Feltus F Alex, Ficklin Stephen P, Gibson Scott M, Smith Melissa C
Department of Genetics & Biochemistry, Clemson University, 105 Collings Street, Clemson, SC 29634, USA.
BMC Syst Biol. 2013 Jun 5;7:44. doi: 10.1186/1752-0509-7-44.
In genomics, highly relevant gene interaction (co-expression) networks have been constructed by finding significant pair-wise correlations between genes in expression datasets. These networks are then mined to elucidate biological function at the polygenic level. In some cases networks may be constructed from input samples that measure gene expression under a variety of different conditions, such as for different genotypes, environments, disease states and tissues. When large sets of samples are obtained from public repositories it is often unmanageable to associate samples into condition-specific groups, and combining samples from various conditions has a negative effect on network size. A fixed significance threshold is often applied also limiting the size of the final network. Therefore, we propose pre-clustering of input expression samples to approximate condition-specific grouping of samples and individual network construction of each group as a means for dynamic significance thresholding. The net effect is increase sensitivity thus maximizing the total co-expression relationships in the final co-expression network compendium.
A total of 86 Arabidopsis thaliana co-expression networks were constructed after k-means partitioning of 7,105 publicly available ATH1 Affymetrix microarray samples. We term each pre-sorted network a Gene Interaction Layer (GIL). Random Matrix Theory (RMT), an un-supervised thresholding method, was used to threshold each of the 86 networks independently, effectively providing a dynamic (non-global) threshold for the network. The overall gene count across all GILs reached 19,588 genes (94.7% measured gene coverage) and 558,022 unique co-expression relationships. In comparison, network construction without pre-sorting of input samples yielded only 3,297 genes (15.9%) and 129,134 relationships. in the global network.

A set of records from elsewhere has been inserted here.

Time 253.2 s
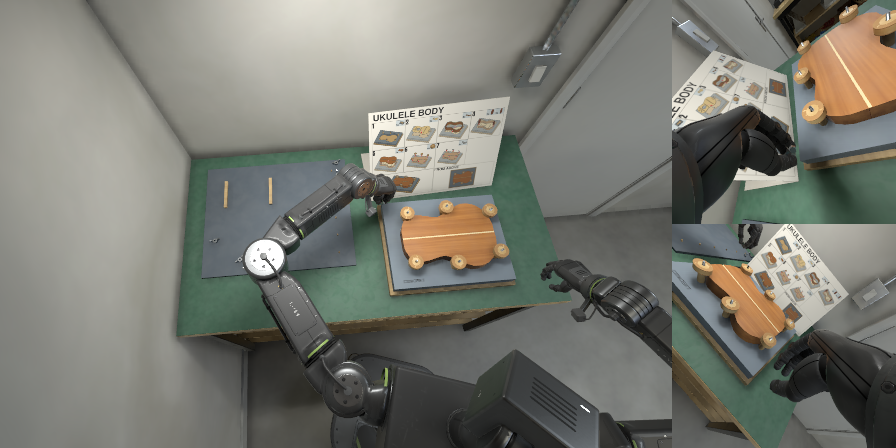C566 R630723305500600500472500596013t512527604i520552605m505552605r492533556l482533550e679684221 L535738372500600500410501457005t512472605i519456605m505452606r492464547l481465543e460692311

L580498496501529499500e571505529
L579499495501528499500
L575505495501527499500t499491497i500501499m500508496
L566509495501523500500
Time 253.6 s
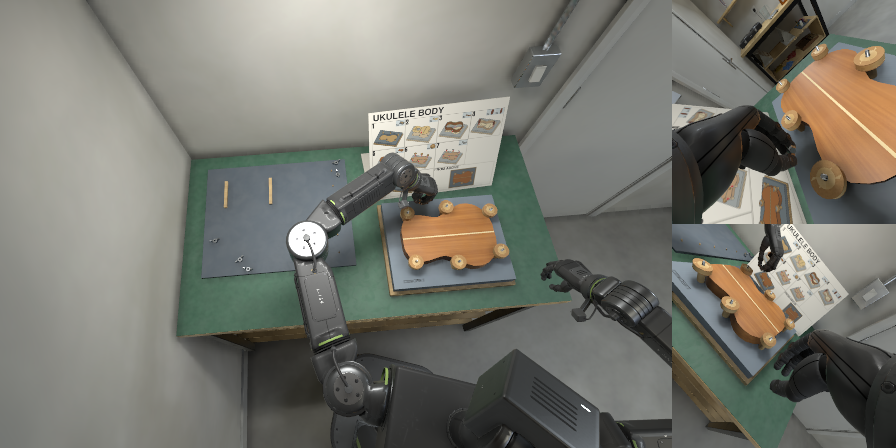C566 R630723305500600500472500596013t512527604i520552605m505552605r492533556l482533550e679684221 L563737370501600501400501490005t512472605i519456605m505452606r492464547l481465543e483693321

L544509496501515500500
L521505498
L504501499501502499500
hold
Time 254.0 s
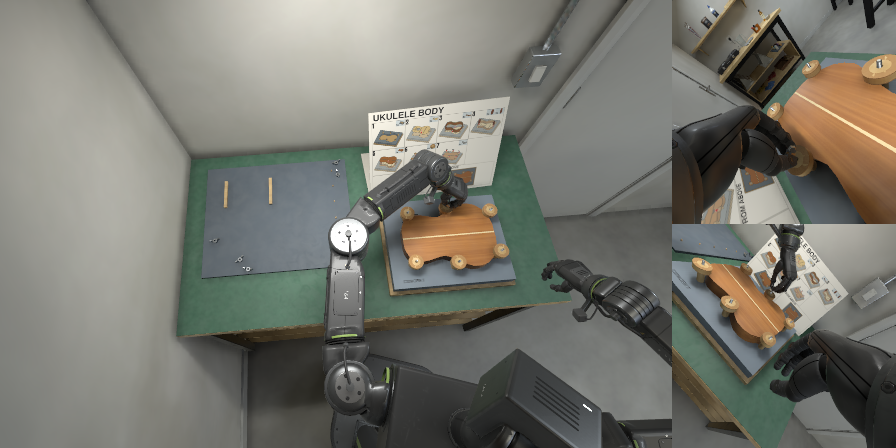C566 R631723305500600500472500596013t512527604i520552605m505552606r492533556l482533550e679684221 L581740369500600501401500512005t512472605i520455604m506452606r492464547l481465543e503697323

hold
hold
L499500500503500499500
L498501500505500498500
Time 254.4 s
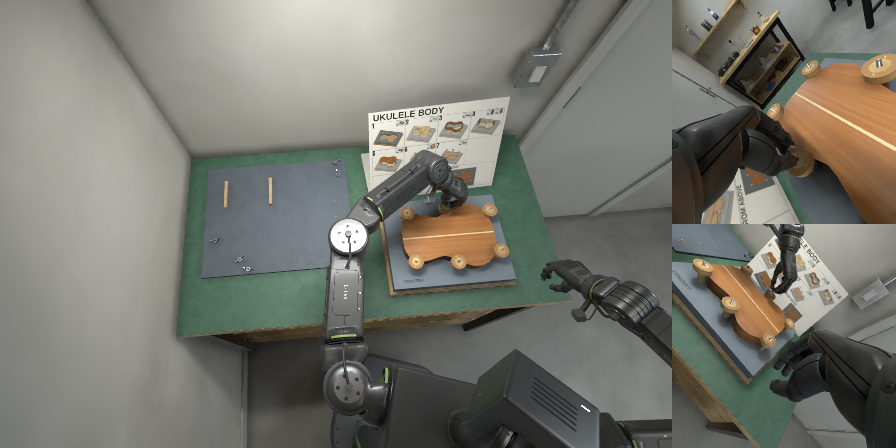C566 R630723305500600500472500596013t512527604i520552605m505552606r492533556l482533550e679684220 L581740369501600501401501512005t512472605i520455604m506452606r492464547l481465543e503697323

Here we show that pre-clustering of microarray samples helps approximate condition-specific networks and allows for dynamic thresholding using un-supervised methods. Because RMT ensures only highly significant interactions are kept, the GIL compendium consists of 558,022 unique high quality A. thaliana co-expression relationships across almost all of the measurable genes on the ATH1 array. For A. thaliana, these networks represent the largest compendium to date of significant gene co-expression relationships, and are a means to explore complex pathway, polygenic, and pleiotropic relationships for this focal model plant. The networks can be explored at sysbio.genome.clemson.edu. Finally, this method is applicable to any large expression profile collection for any organism and is best suited where a knowledge-independent network construction method is desired.

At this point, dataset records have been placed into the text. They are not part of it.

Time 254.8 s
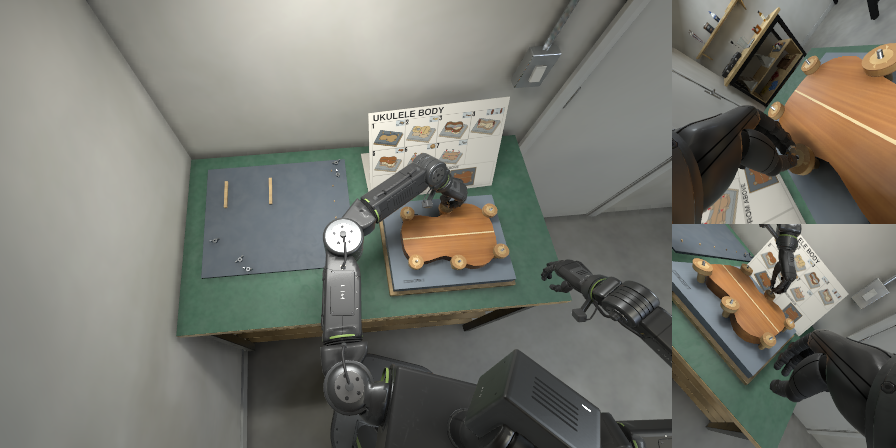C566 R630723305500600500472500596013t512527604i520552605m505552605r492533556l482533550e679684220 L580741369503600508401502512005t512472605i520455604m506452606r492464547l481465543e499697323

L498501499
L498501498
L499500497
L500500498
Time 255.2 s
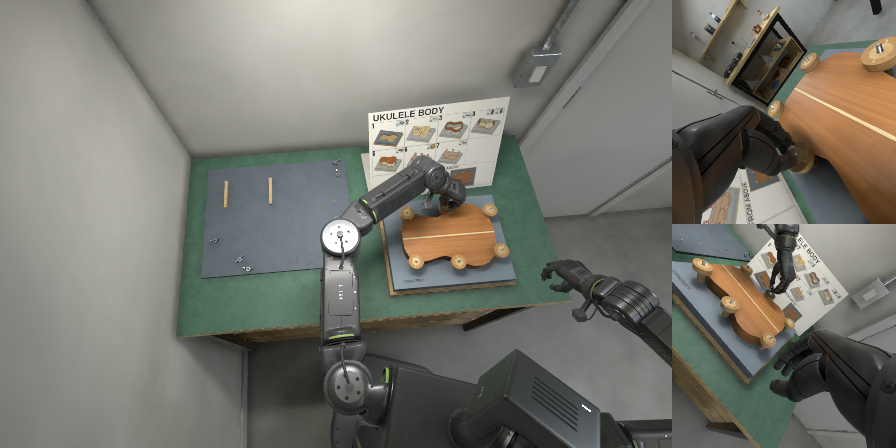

在基因组学中,通过在表达数据集中寻找基因之间显著的成对相关性,构建了高度相关的基因相互作用(共表达)网络。然后挖掘这些网络以阐明多基因水平的生物学功能。在某些情况下,网络可能由在各种不同条件下测量基因表达的输入样本构建,例如针对不同的基因型、环境、疾病状态和组织。当从公共存储库获得大量样本时,将样本关联到特定条件组通常难以管理,并且合并来自各种条件的样本会对网络规模产生负面影响。通常还应用固定的显著性阈值,这也限制了最终网络的规模。因此,我们建议对输入的表达样本进行预聚类,以近似样本的特定条件分组,并对每个组进行单独的网络构建,作为动态显著性阈值化的一种手段。其净效应是提高灵敏度,从而在最终的共表达网络汇编中最大化共表达关系的总数。

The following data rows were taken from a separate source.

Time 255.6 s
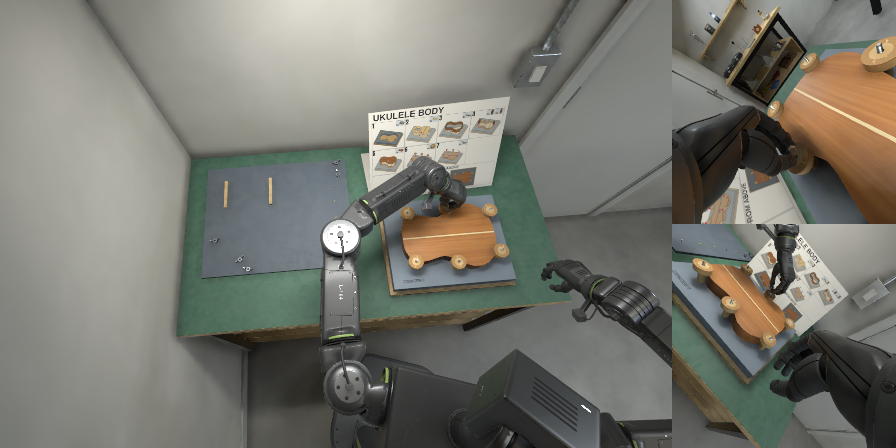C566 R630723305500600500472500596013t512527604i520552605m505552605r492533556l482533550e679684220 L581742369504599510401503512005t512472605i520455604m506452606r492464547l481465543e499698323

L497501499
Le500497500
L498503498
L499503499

对7105个公开可用的拟南芥ATH1 Affymetrix微阵列样本进行k均值划分后,共构建了86个拟南芥共表达网络。我们将每个预排序的网络称为基因相互作用层(GIL)。随机矩阵理论(RMT)是一种无监督阈值化方法,用于独立地对86个网络中的每一个进行阈值化,有效地为网络提供了一个动态(非全局)阈值。所有GIL中的基因总数达到19588个(测量基因覆盖率为94.7%)和558022个独特的共表达关系。相比之下,不对输入样本进行预排序的网络构建在全局网络中仅产生3297个基因(15.9%)和129134个关系。
在这里我们表明,微阵列样本的预聚类有助于近似特定条件的网络,并允许使用无监督方法进行动态阈值化。由于RMT确保只保留高度显著的相互作用,GIL汇编包含了ATH1阵列上几乎所有可测量基因的558022个独特的高质量拟南芥共表达关系。对于拟南芥来说,这些网络代表了迄今为止最大的显著基因共表达关系汇编,是探索这种重点模式植物的复杂途径、多基因和多效性关系的一种手段。这些网络可在sysbio.genome.clemson.edu上进行探索。最后,该方法适用于任何生物体的任何大型表达谱集合,并且最适合于需要独立于知识的网络构建方法的情况。